The show′s setting in the fashionable resort city of Acapulco allowed its producers to arrange for celebrities such as Julie London, Broderick Crawford, and Gene Barry to make surprise cameo appearances in each episode. The celebrities appeared as themselves enjoying a visit to Acapulco rather than as guest stars playing a character involved in the episode′s plot.

==Broadcast history==
Acapulco premiered on February 27, 1961, and was broadcast on Mondays at 9:00 p.m. Eastern Time throughout its brief run. It lasted for only eight episodes, and its last episode aired on April 24, 1961.

==Episodes==

| No. | Title | Directed by | Written by | Original release date |
| 1 | "Bell's Half Acre" | John Meredyth Lucas | Cy Chermak | February 27, 1961 |
After Carver hires Pat and Gregg to apprehend robbery suspect Norman Median, Chloe and Bobby help them find a clue about his whereabouts — but when they find Median, they are maneuvered into hiding him.
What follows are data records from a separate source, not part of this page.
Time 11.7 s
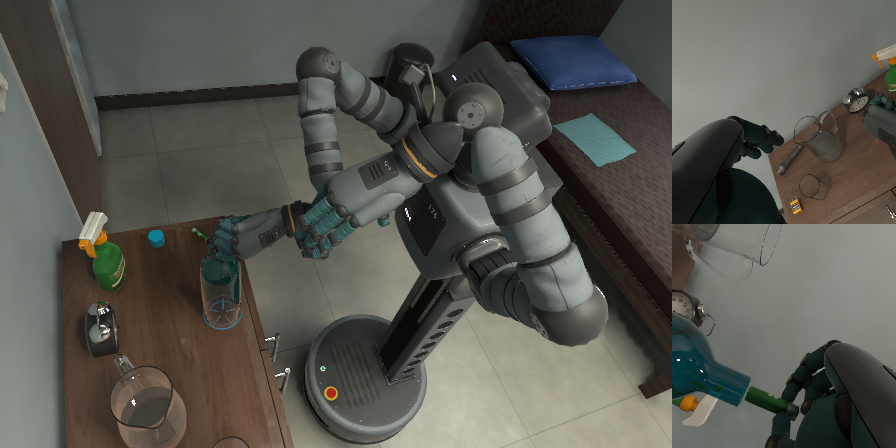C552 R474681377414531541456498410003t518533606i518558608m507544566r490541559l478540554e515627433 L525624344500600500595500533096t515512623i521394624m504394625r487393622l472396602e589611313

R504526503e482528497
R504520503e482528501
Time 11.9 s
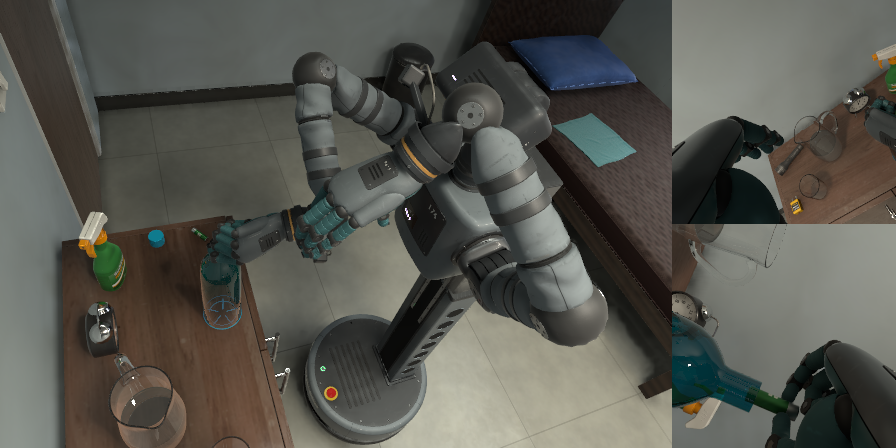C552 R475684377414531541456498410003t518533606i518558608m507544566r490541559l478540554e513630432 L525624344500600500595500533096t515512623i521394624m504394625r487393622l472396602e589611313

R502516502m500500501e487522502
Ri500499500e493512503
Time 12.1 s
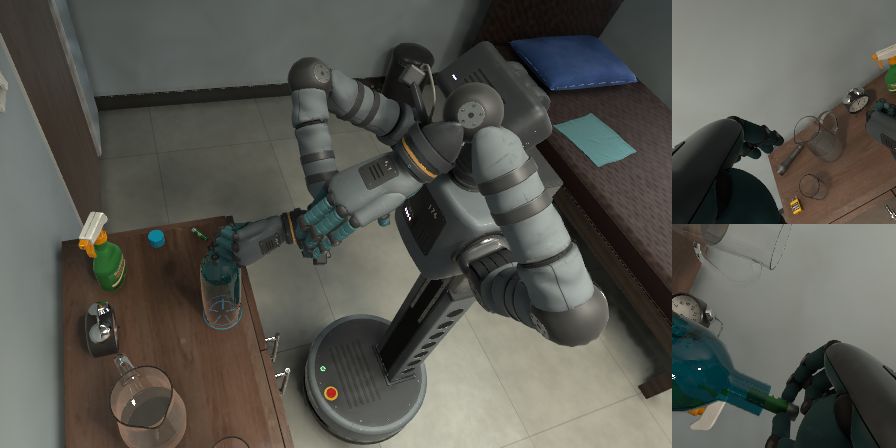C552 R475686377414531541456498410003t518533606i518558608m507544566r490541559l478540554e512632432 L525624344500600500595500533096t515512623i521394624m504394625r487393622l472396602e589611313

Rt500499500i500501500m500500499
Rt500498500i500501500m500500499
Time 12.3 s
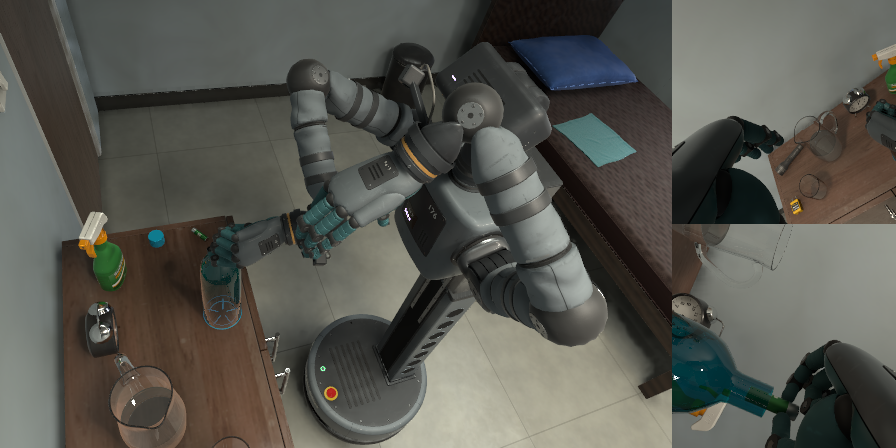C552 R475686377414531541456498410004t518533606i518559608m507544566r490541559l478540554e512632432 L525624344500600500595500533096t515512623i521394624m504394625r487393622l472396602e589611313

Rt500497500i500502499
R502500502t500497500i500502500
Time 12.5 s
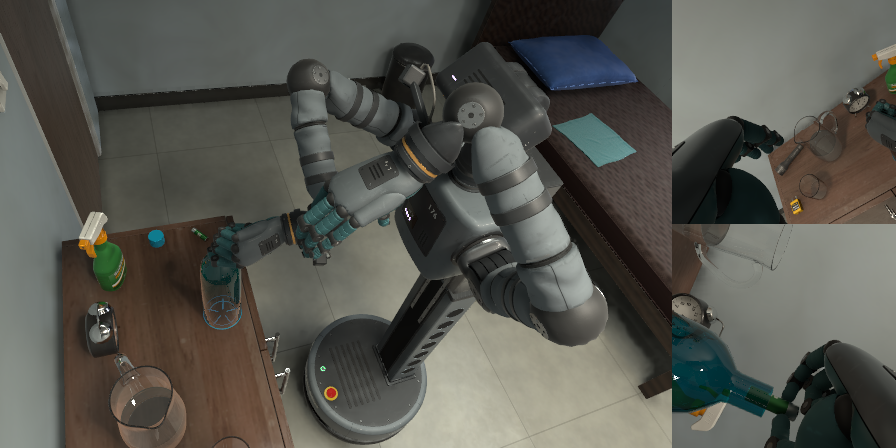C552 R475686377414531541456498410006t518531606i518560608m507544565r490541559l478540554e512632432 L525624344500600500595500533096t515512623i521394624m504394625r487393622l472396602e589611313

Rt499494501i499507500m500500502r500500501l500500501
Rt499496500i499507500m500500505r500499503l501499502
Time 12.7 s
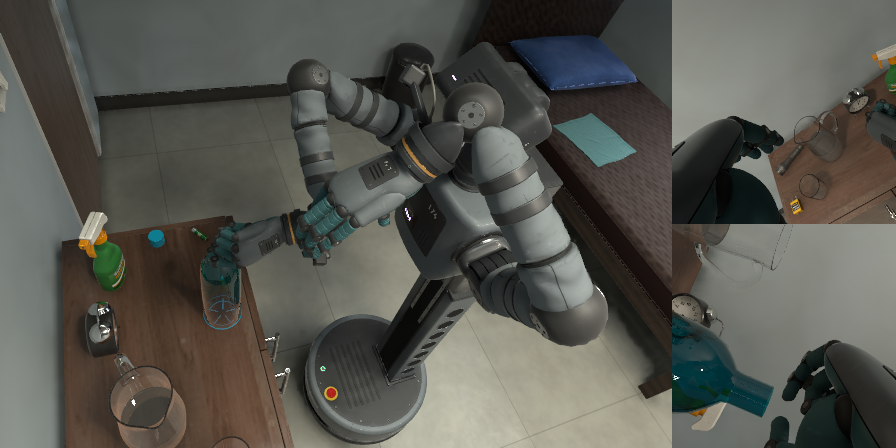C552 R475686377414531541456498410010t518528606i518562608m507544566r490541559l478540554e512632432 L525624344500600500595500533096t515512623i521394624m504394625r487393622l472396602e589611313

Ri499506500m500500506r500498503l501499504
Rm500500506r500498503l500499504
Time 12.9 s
| 2 | "Killer in a Rose-Colored Mask" | Unknown | John Robinson | March 6, 1961 |
When Pat and Gregg visit Carver, he talks them into helping him thwart an expected attempt on his life — and Pat invites a pretty woman named Kathy Dorn to a party at Carver's mansion.
| 3 | "The Gentleman From Brazil" | Unknown | Gene L. Coon | March 13, 1961 |
After Carver's representative in Brazil is murdered and a messenger bringing papers to Carver from Brazil disappears, Carver cuts off Pat's and Gregg's credit to force them to find the messenger for him. Guest star: Alan Hale, Jr.
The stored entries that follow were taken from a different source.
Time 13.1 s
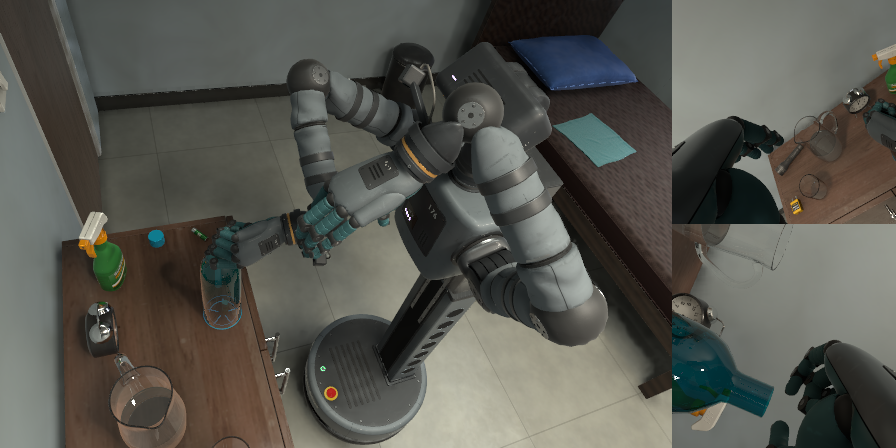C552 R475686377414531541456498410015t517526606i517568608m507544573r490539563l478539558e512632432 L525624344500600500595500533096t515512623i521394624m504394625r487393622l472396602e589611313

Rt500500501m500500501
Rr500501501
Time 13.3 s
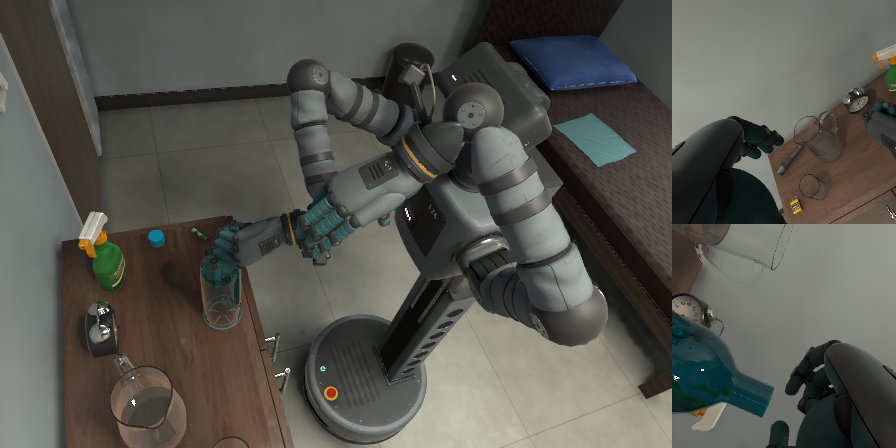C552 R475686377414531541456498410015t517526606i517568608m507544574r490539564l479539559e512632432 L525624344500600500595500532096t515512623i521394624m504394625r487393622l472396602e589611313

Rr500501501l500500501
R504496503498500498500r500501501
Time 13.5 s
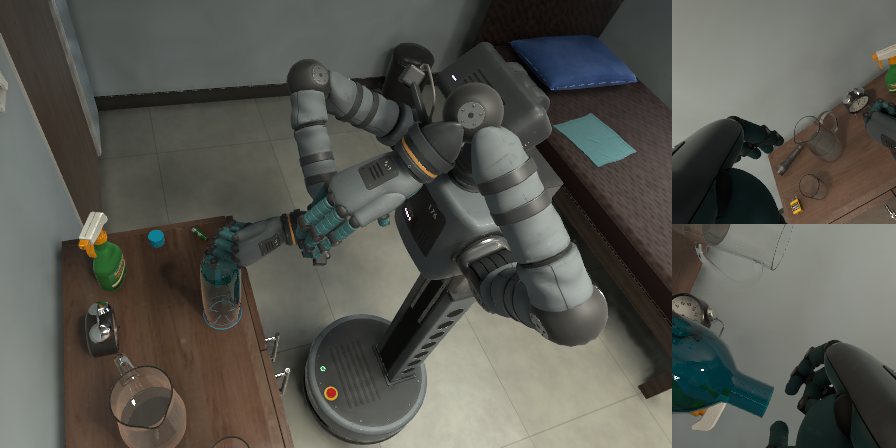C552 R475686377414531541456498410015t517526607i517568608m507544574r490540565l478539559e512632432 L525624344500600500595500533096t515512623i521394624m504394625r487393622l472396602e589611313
| 4 | "Carbon Copy-Cat" | Unknown | Cy Chermak | March 20, 1961 |
Pat and Gregg are kidnapped after they buy a rare pre-Columbian burial urn for a client.
| 6 | "Fisher's Daughter" | Unknown | Bernard C. Schoenfeld | March 27, 1961 |
A man named Joe Nichols arrives in Acapulco intending to blackmail his ex-wife — a woman to whom he was married for only a few weeks when she was very young. Guest star: Leslie Parrish
| 5 | "Death Is a Smiling Man" | Unknown | Gene L. Coon | April 3, 1961 |
A lawyer is murdered just as he is about to leave Acapulco to for a trip to Washington, D.C., to appear before a United States Senate committee to defend his client — a former bookkeeper for mobsters.
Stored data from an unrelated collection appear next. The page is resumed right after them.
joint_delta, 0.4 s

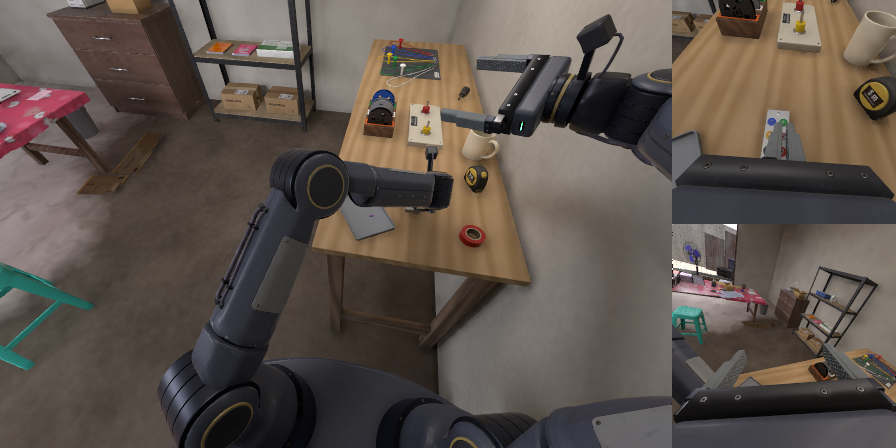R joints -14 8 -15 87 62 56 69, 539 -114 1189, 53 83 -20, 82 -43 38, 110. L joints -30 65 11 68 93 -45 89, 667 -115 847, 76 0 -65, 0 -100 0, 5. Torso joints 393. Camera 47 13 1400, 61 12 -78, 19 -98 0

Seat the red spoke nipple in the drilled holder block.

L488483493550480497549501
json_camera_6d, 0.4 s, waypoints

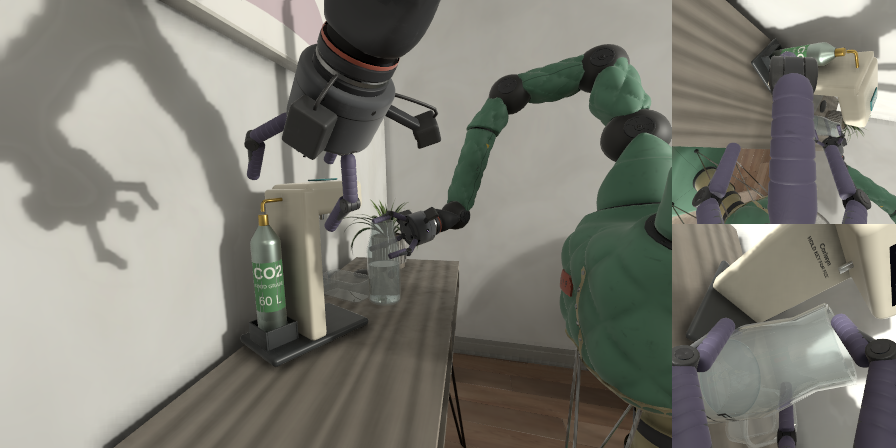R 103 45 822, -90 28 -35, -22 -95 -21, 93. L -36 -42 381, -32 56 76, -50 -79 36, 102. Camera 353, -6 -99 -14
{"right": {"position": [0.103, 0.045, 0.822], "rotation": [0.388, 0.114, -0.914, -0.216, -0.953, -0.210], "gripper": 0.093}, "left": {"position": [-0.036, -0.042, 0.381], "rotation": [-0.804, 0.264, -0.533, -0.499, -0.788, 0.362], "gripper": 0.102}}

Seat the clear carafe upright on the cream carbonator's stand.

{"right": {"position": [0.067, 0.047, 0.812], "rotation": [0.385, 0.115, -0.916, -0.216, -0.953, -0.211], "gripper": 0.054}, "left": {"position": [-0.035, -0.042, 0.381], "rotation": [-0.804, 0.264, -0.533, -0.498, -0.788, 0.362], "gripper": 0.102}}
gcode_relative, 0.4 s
| 7 | "Blood Money" | William Conrad | William Bast | April 17, 1961 |
A pretty woman named Mona Jamison and her invalid brother George arrive in Acapulco after stealing $250,000 in the burglary of a London brokerage firm and shooting their accomplice to death — and Pat learns the hard way that they are guilty of theft and murder.
| 8 | "Murder With Love" | Unknown | Arthur Dales | April 24, 1961 |
A former attorney from New York City hires Pat and Gregg to prevent his former girlfriend, Barbara Meston, from writing her memoirs.

==DVD rights==
MGM Home Video owns the DVD rights to Acapulco, but no DVD has been released.